On appeal, the defendant observes that a person suffering from what would later be identified as the first case of COVID-19 in the United States had reported to a hospital in the State of Washington on January 19, 2020. The defendant further observes that the ease of transmissibility of disease in prison was hardly a novel concept at that time. Even so, we agree with the judge that prior counsel did not perform deficiently in not raising a COVID-19 argument in the motion to revise and revoke. Counsel are not required to be clairvoyant.5

b. Other grounds. The defendant argued that prior counsel also performed deficiently by not including, in the motion to revise and revoke, arguments based on three additional grounds. These were (1) the postsentencing dismissal of certain motor vehicle-related charges, where the conduct underlying those charges was one of the bases for the finding of a probation violation; (2) the deaths of the defendant's aunt, daughter, and mother in 2018 and 2019, as having contributed to the substance abuse relapse that was another basis for the finding of a probation violation; and (3) a letter from a nurse practitioner attesting to the defendant's involvement in substance abuse treatment.

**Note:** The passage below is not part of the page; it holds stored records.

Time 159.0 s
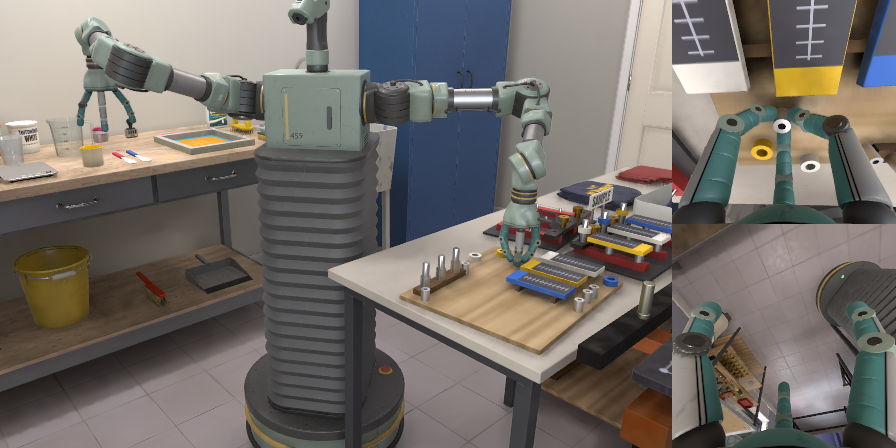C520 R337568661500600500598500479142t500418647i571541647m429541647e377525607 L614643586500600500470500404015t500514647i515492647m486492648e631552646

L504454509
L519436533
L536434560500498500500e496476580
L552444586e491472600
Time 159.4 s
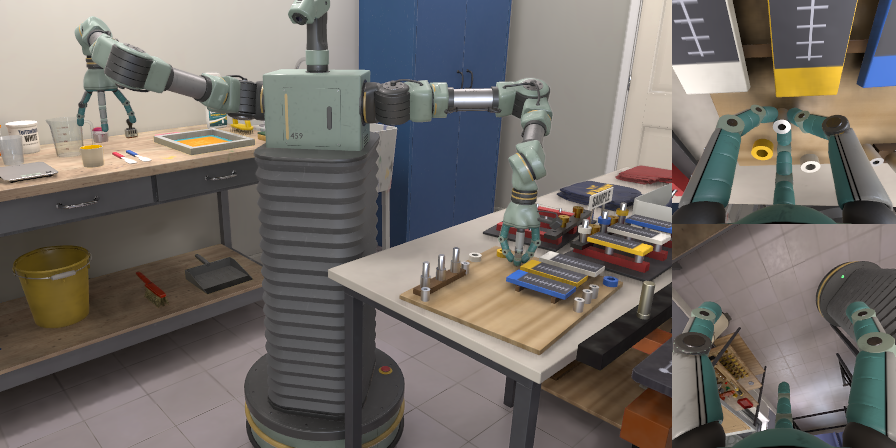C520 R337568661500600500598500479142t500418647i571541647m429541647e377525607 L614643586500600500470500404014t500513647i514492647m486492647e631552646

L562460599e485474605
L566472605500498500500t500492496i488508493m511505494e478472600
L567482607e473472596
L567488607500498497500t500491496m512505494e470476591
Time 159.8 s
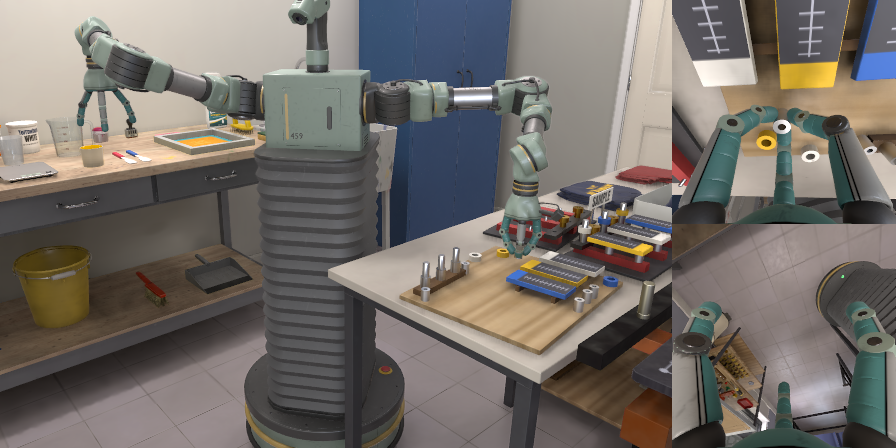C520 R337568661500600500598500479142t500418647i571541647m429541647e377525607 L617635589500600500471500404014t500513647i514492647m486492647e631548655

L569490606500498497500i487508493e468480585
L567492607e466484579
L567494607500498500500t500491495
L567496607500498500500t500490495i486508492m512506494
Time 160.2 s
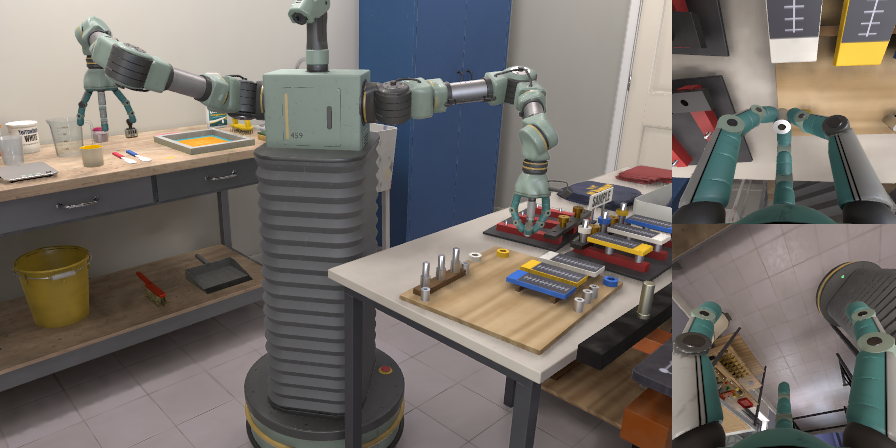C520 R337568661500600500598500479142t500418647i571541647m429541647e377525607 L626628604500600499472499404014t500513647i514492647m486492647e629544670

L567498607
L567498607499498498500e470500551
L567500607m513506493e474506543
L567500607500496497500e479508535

The judge's reconsideration memorandum cogently explained why prior counsel's failure to raise these three grounds did not constitute ineffective assistance. On appeal, the defendant does not challenge the judge's reasoning with respect to any of the three issues, and in any event we see no abuse of discretion or other error in the judge's conclusions.

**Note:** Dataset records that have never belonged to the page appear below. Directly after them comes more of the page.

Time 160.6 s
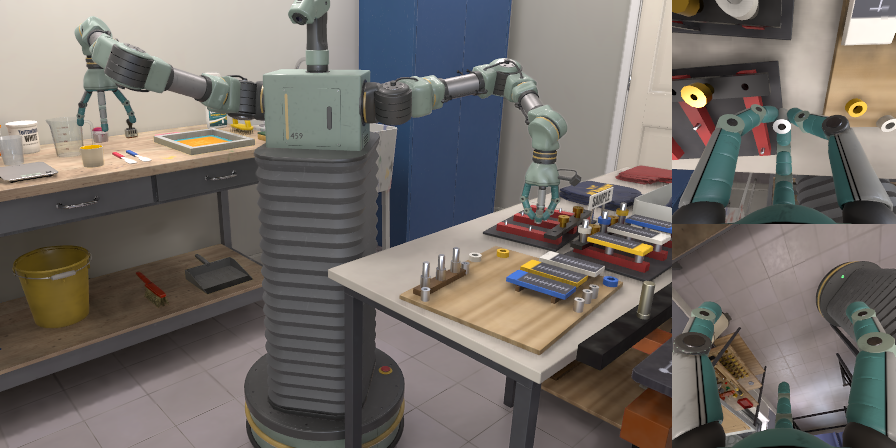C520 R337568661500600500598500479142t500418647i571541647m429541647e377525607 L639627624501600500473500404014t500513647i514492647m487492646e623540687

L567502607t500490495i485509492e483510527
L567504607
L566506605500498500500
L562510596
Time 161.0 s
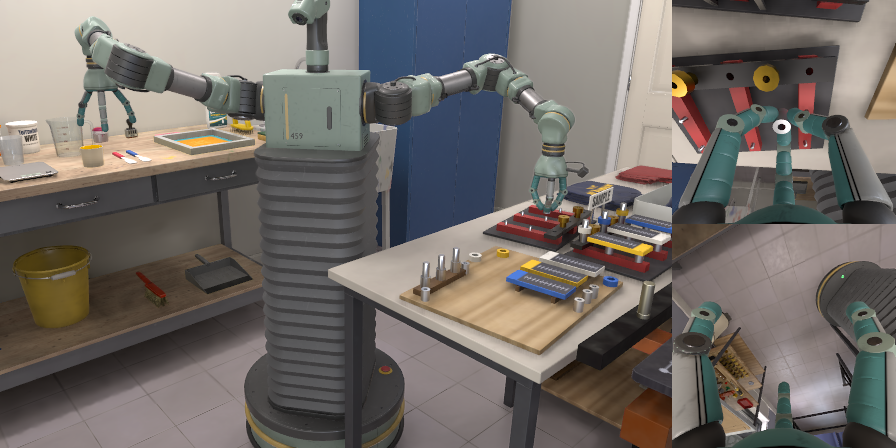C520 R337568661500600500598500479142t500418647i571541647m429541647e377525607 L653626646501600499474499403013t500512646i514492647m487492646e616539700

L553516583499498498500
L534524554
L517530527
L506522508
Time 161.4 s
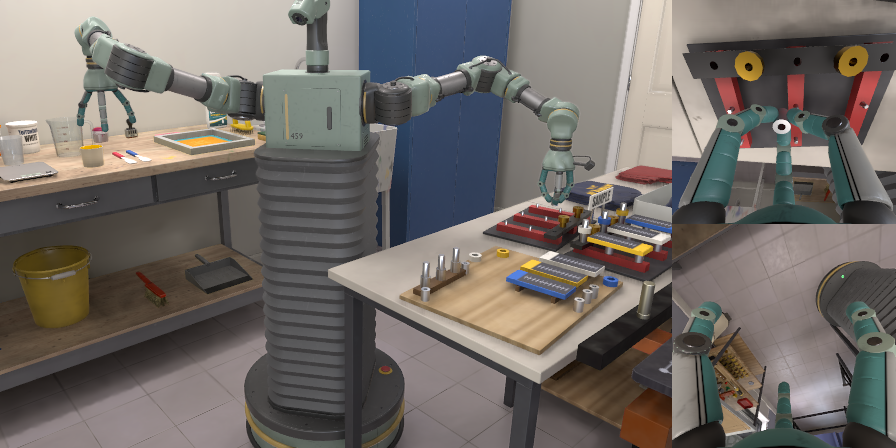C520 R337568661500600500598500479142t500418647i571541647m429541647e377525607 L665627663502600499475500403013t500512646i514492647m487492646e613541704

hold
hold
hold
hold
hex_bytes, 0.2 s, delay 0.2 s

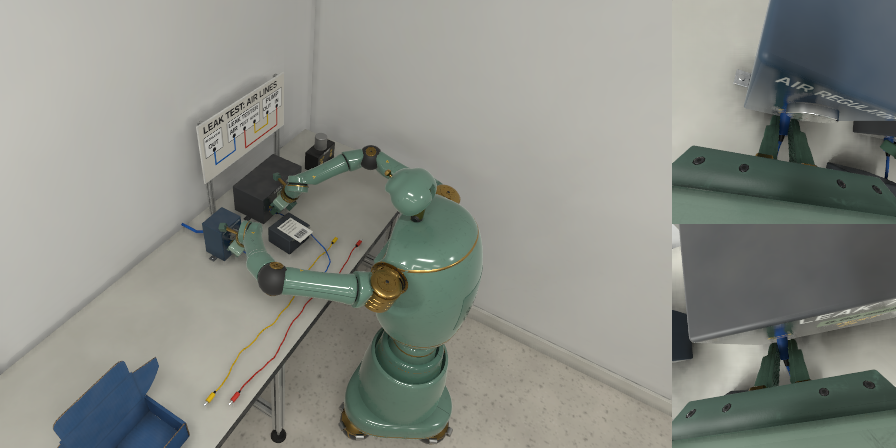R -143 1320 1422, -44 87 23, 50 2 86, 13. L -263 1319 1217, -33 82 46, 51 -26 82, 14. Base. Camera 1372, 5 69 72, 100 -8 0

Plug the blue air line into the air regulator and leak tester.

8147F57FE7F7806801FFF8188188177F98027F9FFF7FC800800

The defendant does appear to argue that even if these three grounds would not themselves have caused the judge to revise and revoke the sentence, they could at least have been timely asserted, which would in turn have allowed the defendant, before the judge denied the motion in June of 2020, to file supplemental materials adding the effects of the COVID-19 pandemic in the Commonwealth and its prisons as a more persuasive ground to revise and revoke. Assuming without deciding that such a supplemental filing would have been a proper way to raise the COVID-19 issue, we are unpersuaded by the defendant's argument.6 It impermissibly relies on hindsight to explain how a timely filing asserting three insufficient grounds to revise and revoke might nevertheless “have accomplished something material for the defense.” Commonwealth v. Satterfield, 373 Mass. 109, 115 (1977). “[T]actics which, from the vantage point of hindsight, can be seen to have failed do not amount to ineffective assistance unless manifestly unreasonable when undertaken” (quotation omitted). Commonwealth v. Sielicki, 391 Mass. 377, 379 (1984). We cannot say it was manifestly unreasonable for prior counsel not to have filed a motion with minimal likelihood of success merely to preserve an option to assert additional, but then-unknown, grounds for the motion, should they later materialize.

Order denying motion to revise and revoke affirmed.

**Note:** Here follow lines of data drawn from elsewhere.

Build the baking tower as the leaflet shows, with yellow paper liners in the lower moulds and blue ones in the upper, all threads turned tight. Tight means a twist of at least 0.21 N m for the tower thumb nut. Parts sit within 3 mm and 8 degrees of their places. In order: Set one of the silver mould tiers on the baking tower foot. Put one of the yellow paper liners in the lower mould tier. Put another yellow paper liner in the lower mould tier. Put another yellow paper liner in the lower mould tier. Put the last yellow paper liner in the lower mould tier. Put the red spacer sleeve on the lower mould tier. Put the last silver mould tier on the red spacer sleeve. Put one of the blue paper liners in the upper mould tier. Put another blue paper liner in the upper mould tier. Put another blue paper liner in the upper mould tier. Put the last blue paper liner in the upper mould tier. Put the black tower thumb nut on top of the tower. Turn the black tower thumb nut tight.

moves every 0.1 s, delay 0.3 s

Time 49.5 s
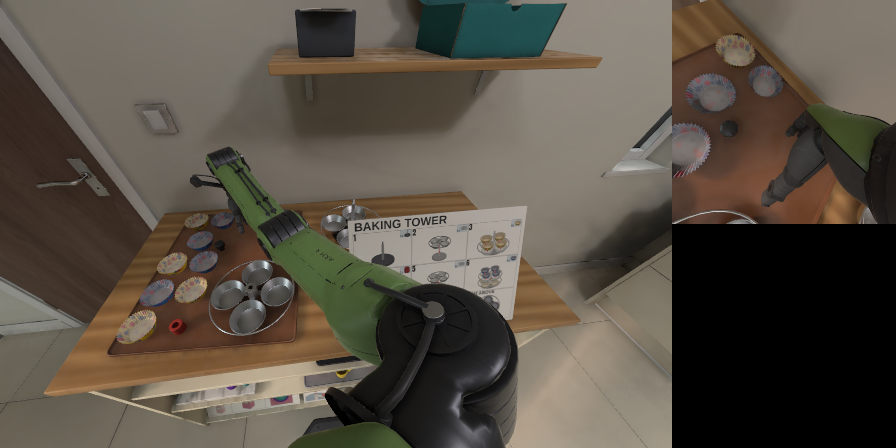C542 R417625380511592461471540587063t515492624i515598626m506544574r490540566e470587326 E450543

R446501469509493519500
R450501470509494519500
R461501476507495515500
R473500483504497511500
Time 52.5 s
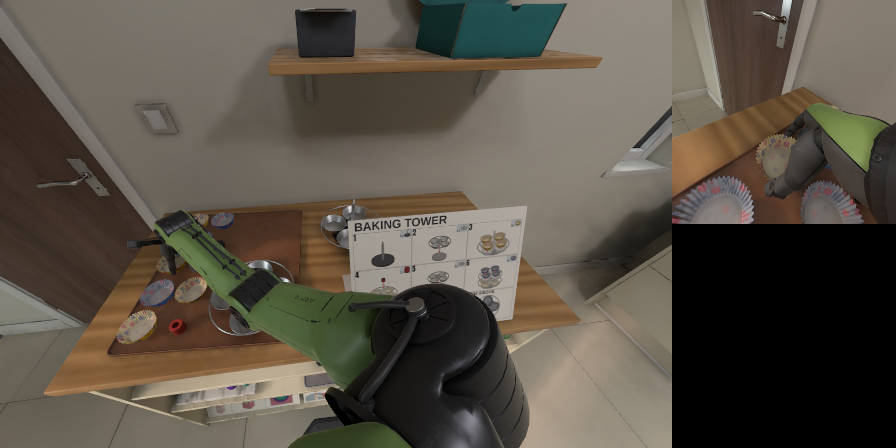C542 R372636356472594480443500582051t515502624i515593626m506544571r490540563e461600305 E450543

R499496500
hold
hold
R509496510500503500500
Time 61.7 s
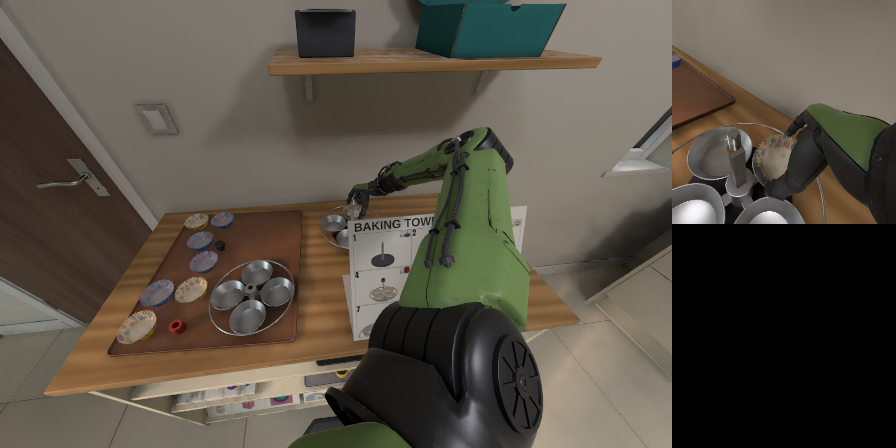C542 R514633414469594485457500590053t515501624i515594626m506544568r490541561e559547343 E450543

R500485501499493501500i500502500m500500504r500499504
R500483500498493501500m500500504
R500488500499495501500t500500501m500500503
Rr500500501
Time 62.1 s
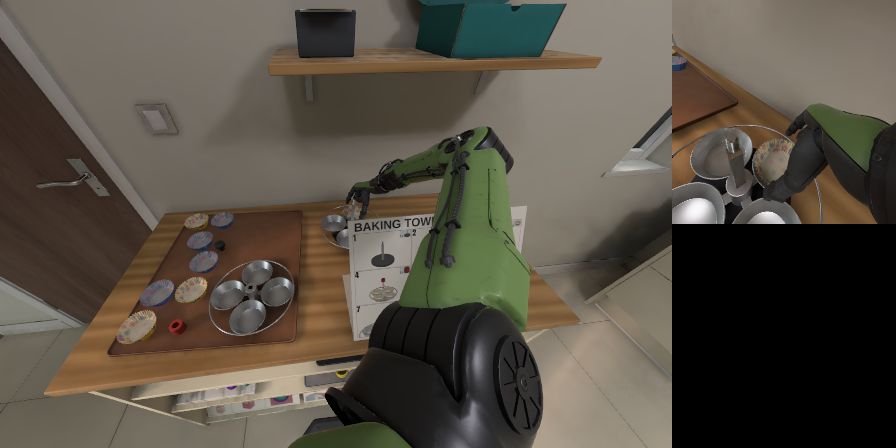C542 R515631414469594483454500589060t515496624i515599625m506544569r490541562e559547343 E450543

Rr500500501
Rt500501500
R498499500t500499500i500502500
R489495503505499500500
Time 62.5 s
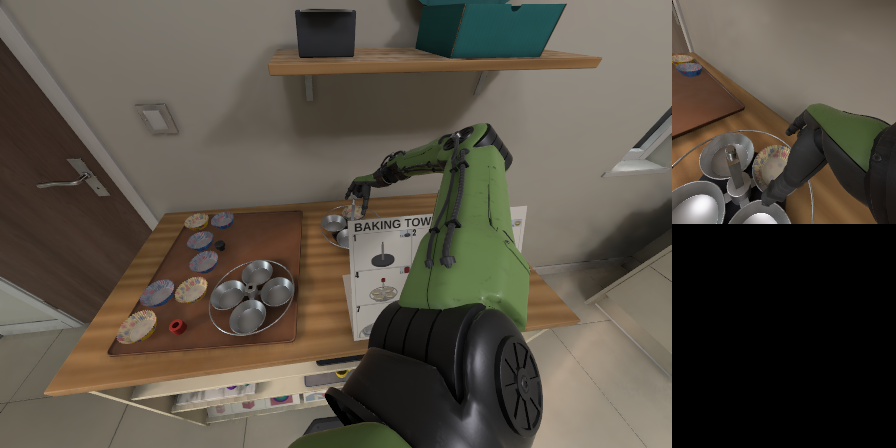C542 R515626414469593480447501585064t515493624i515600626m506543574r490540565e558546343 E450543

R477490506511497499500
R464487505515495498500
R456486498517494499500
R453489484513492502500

Order denying motion for reconsideration affirmed.

FOOTNOTES

3.   On March 20, 2020, the defendant (at this point proceeding pro se) filed a motion to reconsider the probation revocation, which was denied in a margin endorsement on April 10, 2020. This ruling is not before us.

4.   The defendant asserts that the supplemental memorandum was mailed for filing before the judge's ruling on June 19, 2020.

5.   The judge also concluded that even if prior counsel had been ineffective, and thus even if application of Stubbs allowed the filing of a new motion to revise and revoke making a COVID-19 argument, the judge would have denied such a motion on its merits because the sentence was just “in light of the facts as they existed at the time of sentencing,” quoting Commonwealth v. Tejada, 481 Mass. 794, 796 (2019). We need not reach the validity of this alternative ground for the judge's decision.

6.   It is not clear that the defendant made this argument to the judge; the argument is not discussed in the judge's reconsideration memorandum. We nevertheless address it briefly.